Иззи настороженно посмотрела на него:
– Ник, о чем ты говоришь?
– О том, что однажды мне было почти так же хорошо, как с тобой.
– Да, тактичностью ты отличаешься.
– Прости, дорогая. Я был тогда с девушкой. Точнее, с молодой женщиной. Как же ее звали? Вспомнил. Ее звали мама. Нам тогда было очень, очень хорошо. Она первый раз повезла меня на Кони-Айленд, купила мне булочку с болонской колбасой. А потом мы катались на русских горках.
– И это было лучше, чем лежать в постели со мной?
– Нет, не лучше. Я ведь и не говорю, что лучше. – Ник снова ее поцеловал. – Это было очень похоже. Взмываешь вверх, потом камнем летишь вниз. Думаешь: «Неужели я это выдержу?» Может, попробуем устроить нечто похожее у тебя в постели?

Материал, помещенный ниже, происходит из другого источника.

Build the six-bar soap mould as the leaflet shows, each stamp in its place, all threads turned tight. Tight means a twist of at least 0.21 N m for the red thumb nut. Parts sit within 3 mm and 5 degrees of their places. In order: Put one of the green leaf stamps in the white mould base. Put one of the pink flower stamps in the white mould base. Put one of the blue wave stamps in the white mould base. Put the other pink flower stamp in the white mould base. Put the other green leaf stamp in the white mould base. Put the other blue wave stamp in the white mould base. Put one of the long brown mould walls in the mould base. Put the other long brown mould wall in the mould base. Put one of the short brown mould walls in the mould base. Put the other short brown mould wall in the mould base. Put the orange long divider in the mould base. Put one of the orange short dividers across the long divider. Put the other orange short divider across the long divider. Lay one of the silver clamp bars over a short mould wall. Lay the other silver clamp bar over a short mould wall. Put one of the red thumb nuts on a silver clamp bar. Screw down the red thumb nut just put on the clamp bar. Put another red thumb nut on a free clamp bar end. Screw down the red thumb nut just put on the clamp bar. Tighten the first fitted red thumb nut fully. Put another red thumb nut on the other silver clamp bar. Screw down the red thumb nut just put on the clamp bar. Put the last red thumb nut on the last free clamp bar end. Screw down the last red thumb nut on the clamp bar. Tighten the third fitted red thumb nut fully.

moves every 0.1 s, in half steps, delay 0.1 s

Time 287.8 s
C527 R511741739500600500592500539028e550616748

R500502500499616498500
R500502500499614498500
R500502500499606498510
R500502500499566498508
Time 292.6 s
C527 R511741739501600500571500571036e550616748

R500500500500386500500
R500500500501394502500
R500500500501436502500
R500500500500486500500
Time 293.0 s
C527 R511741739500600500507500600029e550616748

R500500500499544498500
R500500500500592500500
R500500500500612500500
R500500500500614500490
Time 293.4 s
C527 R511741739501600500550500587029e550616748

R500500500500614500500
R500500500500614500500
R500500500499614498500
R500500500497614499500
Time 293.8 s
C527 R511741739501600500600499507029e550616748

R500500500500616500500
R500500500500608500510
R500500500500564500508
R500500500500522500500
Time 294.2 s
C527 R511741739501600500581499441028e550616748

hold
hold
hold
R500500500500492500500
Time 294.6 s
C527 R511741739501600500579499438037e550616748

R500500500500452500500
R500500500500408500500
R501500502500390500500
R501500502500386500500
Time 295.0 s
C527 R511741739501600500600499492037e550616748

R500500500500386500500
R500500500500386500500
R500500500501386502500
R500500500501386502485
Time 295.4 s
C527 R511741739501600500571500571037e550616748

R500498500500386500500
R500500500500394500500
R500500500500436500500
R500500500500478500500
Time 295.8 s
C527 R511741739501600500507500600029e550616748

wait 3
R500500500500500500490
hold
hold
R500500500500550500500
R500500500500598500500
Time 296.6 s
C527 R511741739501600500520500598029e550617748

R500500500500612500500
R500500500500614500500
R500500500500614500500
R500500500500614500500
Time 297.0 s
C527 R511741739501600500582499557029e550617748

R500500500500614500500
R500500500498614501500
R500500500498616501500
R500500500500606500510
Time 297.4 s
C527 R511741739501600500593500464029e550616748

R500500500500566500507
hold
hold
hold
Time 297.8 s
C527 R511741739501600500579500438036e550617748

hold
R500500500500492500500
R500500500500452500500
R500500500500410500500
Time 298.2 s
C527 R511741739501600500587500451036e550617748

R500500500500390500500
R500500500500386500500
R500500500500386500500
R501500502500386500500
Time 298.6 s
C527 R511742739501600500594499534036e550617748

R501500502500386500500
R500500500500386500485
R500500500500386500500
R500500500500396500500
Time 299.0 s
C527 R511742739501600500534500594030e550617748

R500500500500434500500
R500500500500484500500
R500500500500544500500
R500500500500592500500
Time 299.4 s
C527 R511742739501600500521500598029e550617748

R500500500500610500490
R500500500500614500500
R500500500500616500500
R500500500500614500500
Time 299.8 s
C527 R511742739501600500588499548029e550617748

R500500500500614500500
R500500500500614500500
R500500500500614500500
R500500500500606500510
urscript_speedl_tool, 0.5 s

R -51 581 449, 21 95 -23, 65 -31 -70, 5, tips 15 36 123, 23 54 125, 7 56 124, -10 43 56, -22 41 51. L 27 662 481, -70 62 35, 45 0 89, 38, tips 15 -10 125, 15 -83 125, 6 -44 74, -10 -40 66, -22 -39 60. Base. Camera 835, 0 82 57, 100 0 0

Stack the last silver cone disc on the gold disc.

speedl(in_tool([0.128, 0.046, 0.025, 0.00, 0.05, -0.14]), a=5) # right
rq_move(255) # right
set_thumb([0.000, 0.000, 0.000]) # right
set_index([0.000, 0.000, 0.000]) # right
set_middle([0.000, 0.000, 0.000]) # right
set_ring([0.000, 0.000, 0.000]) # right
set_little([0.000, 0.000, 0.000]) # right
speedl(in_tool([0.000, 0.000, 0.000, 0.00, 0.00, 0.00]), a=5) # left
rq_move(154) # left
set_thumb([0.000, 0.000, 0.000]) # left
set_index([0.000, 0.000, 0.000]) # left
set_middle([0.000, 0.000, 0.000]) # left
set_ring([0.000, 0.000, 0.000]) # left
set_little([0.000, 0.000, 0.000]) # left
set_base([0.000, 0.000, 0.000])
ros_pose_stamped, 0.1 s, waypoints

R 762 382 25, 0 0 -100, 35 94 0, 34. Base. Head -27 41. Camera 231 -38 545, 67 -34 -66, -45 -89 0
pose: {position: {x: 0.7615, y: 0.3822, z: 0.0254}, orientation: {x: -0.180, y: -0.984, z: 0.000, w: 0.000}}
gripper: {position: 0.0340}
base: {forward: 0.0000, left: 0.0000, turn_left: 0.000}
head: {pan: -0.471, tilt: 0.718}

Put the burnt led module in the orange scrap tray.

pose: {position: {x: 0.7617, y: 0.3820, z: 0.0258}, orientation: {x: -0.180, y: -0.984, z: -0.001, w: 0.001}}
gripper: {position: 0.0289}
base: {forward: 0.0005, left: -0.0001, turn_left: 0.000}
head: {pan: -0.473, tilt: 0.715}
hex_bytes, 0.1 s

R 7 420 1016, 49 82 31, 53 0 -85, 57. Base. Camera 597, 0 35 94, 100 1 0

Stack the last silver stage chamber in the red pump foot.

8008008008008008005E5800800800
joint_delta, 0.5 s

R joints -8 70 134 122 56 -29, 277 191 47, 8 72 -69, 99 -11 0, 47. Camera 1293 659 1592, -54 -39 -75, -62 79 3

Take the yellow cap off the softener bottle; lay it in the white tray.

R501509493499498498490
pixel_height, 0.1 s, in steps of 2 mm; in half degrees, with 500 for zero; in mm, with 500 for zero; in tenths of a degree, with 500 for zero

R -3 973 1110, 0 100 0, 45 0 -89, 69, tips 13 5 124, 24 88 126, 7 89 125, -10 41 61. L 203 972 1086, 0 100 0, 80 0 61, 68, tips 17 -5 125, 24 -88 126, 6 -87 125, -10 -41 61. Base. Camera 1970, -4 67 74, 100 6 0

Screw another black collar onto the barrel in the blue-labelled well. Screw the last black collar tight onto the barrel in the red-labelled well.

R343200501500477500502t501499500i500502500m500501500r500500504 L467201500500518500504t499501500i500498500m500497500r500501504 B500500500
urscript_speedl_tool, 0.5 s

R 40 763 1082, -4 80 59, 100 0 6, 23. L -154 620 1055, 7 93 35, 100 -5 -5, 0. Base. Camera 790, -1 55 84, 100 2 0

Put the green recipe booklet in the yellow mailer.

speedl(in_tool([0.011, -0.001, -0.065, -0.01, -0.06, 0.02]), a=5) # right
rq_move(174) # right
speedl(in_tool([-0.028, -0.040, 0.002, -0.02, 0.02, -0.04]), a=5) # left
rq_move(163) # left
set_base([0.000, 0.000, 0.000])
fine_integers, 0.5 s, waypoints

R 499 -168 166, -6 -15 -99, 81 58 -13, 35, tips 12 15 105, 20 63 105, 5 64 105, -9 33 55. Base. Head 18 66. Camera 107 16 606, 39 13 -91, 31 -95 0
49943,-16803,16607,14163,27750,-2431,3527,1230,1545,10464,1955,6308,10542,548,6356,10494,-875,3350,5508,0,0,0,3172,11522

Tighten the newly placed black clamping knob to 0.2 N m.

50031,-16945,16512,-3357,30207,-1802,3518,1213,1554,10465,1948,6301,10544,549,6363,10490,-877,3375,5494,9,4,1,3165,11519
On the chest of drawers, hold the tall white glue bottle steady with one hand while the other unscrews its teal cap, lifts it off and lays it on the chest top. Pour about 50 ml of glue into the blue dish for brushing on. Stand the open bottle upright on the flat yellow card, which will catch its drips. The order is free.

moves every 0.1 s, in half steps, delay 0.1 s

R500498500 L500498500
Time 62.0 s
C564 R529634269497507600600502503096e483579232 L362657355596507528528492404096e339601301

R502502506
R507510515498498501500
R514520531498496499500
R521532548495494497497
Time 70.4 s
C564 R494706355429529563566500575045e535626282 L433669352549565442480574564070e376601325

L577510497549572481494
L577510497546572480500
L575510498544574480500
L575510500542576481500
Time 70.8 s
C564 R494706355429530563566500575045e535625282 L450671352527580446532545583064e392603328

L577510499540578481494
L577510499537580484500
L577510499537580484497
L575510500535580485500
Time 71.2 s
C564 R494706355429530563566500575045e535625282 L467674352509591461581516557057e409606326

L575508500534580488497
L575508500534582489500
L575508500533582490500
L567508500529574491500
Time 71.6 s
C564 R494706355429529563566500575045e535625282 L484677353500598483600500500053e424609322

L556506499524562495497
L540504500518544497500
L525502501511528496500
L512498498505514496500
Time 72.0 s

– Нет уж, спасибо, – нахмурилась Иззи. – Вряд ли я могу составить конкуренцию груде металла.
– Я же говорю не про металл. Я сравниваю тебя не с вагончиками горок. Я имел в виду ощущения, которые ты вызываешь… Впрочем, нет. Я передумал. Ты вызываешь куда более сильные ощущения. Я так думаю.
Иззи легла на спину и засмеялась. Замечательно было чувствовать себя такой счастливой.
* * *
Первое время их волновало, как все это воспримет Майк.
– Для него это будет чем-то вроде развода, – всерьез тревожилась Иззи.
Но Майк обрадовался, сказал, что очень счастлив за них обоих. Это не мешало ему постоянно твердить, что Ник ей и в подметки не годится.